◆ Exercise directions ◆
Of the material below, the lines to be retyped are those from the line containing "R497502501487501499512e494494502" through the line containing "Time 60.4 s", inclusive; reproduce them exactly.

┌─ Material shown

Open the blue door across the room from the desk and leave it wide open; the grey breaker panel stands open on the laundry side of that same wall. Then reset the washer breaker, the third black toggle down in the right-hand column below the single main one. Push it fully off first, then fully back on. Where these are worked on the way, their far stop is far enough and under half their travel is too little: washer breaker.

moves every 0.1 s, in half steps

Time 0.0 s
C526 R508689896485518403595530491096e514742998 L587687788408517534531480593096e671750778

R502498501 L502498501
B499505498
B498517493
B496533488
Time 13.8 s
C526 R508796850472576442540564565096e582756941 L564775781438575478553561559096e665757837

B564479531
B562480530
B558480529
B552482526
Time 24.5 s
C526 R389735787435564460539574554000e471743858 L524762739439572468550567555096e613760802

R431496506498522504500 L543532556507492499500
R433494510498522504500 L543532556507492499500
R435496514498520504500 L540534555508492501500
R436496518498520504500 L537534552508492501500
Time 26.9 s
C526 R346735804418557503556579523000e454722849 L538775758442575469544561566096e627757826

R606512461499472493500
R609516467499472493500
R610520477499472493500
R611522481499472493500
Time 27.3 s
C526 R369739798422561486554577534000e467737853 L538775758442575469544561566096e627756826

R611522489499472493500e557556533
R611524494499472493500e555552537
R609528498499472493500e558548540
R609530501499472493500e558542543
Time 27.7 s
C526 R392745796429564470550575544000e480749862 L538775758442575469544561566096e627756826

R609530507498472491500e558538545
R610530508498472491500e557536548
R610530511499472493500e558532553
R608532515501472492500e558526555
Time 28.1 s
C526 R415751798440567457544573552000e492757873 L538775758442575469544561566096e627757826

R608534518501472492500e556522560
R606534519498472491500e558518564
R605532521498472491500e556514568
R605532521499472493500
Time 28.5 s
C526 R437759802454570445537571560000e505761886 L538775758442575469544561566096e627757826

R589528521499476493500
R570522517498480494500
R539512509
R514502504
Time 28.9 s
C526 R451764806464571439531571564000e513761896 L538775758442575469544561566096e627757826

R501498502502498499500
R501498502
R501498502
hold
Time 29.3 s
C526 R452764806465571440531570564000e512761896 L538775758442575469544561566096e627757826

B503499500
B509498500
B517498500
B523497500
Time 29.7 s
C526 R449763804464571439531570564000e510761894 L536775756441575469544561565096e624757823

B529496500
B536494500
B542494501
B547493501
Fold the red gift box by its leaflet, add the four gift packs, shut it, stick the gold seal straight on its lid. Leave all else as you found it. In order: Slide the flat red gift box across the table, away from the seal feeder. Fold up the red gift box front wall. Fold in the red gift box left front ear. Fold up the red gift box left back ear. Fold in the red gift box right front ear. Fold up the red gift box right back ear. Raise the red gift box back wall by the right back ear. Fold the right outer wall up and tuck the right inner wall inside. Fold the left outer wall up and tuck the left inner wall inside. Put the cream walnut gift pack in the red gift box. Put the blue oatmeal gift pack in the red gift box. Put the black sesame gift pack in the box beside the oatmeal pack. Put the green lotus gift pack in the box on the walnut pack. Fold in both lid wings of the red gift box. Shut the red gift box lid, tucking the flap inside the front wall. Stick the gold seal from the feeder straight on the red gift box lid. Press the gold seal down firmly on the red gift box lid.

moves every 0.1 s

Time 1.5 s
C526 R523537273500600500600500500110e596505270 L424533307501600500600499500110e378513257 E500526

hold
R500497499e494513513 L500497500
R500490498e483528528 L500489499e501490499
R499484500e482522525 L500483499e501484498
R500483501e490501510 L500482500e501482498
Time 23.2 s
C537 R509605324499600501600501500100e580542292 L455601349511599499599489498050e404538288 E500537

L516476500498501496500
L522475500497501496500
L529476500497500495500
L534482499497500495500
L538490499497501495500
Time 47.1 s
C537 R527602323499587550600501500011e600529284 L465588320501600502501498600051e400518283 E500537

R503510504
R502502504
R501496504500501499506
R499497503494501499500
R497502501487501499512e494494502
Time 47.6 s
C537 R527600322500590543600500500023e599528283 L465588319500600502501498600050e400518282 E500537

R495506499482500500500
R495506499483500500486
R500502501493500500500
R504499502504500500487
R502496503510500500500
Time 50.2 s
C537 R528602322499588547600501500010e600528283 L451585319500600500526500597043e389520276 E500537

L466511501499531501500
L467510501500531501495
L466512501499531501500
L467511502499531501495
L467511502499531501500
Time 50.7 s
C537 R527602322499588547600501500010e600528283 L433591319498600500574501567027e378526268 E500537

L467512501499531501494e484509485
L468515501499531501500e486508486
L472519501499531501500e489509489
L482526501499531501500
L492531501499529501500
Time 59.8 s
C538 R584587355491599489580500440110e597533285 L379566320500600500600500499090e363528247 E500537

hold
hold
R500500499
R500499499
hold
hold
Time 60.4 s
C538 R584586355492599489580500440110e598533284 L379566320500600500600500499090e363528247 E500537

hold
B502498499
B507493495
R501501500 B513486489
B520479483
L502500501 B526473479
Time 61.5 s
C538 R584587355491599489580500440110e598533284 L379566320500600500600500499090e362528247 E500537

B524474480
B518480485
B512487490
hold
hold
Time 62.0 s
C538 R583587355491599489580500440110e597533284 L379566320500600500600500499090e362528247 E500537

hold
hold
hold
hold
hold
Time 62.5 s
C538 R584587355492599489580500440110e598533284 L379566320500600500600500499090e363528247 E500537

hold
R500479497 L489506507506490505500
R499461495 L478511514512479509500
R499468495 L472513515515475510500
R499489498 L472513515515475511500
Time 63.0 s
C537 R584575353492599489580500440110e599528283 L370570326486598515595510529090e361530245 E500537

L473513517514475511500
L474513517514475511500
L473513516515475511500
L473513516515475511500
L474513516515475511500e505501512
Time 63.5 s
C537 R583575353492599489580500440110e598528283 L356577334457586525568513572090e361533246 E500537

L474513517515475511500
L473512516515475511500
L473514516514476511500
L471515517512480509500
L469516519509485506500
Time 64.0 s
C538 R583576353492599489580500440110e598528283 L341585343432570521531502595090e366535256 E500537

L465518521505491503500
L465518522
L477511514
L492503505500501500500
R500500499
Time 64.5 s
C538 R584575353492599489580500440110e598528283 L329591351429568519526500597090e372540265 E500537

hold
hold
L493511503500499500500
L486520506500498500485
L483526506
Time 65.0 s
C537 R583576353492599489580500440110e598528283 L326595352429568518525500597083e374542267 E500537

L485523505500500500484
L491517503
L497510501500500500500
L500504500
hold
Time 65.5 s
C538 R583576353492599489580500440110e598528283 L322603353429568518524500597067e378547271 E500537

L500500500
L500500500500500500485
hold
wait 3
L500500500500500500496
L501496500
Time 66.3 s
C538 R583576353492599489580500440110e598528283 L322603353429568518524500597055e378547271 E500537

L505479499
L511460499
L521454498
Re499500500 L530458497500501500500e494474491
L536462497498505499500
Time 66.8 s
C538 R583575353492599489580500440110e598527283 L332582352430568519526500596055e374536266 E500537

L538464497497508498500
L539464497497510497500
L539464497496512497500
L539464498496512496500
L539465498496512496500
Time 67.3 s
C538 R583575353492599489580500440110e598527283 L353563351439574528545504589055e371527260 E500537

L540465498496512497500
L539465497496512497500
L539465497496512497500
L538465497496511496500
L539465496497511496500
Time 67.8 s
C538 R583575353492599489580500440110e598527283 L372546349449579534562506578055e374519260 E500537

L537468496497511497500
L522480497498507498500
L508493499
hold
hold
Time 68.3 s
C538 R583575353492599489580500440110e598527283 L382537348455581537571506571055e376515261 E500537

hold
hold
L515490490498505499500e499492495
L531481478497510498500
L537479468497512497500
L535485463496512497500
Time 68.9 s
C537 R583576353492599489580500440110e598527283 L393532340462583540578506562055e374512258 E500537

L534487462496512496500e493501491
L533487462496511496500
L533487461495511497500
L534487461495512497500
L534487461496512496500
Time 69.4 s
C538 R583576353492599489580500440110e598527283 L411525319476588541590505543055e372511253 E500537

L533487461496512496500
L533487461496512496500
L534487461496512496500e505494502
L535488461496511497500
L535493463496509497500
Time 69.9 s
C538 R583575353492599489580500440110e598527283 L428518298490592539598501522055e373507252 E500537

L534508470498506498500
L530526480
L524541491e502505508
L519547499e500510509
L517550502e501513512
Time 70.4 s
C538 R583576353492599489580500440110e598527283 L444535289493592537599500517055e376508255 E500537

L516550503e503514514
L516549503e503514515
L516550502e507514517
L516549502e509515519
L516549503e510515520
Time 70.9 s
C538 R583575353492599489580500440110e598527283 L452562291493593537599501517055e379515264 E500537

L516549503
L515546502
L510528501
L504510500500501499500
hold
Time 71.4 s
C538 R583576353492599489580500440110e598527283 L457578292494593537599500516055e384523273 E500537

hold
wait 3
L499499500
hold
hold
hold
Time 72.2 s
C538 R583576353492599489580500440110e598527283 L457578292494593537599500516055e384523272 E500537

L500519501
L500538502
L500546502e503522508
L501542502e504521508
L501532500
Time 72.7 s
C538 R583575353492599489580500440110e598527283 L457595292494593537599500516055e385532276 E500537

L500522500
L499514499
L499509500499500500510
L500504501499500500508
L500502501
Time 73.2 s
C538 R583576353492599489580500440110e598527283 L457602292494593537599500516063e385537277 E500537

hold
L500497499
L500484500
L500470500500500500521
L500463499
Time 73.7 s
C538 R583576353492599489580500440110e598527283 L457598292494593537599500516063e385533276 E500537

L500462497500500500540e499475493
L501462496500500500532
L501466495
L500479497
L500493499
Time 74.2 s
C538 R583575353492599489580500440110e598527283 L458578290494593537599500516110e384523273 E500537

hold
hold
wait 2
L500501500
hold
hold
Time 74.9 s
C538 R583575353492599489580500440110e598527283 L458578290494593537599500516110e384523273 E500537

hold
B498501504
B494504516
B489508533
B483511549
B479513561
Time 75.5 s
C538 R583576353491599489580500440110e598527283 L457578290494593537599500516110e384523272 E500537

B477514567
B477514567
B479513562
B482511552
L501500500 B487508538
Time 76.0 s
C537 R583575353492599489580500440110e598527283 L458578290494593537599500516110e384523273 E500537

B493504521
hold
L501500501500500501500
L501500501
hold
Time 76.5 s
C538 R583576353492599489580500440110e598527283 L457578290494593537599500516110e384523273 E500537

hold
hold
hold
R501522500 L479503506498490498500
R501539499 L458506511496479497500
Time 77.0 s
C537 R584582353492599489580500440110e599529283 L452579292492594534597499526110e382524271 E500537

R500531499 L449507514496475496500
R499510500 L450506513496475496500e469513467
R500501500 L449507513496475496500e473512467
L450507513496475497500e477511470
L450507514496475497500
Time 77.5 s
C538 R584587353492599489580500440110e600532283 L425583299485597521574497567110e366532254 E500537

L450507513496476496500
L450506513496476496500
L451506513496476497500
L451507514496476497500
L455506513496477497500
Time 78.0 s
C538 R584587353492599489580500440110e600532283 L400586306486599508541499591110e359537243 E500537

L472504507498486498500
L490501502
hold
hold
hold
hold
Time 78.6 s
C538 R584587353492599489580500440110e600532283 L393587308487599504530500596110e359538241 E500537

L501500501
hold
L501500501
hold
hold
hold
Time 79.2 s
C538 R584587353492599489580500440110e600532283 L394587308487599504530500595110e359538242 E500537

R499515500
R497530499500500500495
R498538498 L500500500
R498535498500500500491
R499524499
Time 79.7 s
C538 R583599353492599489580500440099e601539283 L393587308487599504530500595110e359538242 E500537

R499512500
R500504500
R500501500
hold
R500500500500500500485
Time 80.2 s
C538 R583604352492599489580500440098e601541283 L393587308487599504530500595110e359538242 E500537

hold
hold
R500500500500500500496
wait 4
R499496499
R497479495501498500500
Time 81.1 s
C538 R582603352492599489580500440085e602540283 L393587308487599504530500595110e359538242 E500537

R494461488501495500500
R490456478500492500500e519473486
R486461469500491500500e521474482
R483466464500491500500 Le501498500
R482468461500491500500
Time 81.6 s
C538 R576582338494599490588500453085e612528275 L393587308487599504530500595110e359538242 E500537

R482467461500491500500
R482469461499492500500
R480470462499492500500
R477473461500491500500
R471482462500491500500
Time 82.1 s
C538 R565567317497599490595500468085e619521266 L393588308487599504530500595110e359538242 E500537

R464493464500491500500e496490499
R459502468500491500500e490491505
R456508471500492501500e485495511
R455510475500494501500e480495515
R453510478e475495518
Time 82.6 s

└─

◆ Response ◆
R497502501487501499512e494494502
Time 47.6 s
C537 R527600322500590543600500500023e599528283 L465588319500600502501498600050e400518282 E500537

R495506499482500500500
R495506499483500500486
R500502501493500500500
R504499502504500500487
R502496503510500500500
Time 50.2 s
C537 R528602322499588547600501500010e600528283 L451585319500600500526500597043e389520276 E500537

L466511501499531501500
L467510501500531501495
L466512501499531501500
L467511502499531501495
L467511502499531501500
Time 50.7 s
C537 R527602322499588547600501500010e600528283 L433591319498600500574501567027e378526268 E500537

L467512501499531501494e484509485
L468515501499531501500e486508486
L472519501499531501500e489509489
L482526501499531501500
L492531501499529501500
Time 59.8 s
C538 R584587355491599489580500440110e597533285 L379566320500600500600500499090e363528247 E500537

hold
hold
R500500499
R500499499
hold
hold
Time 60.4 s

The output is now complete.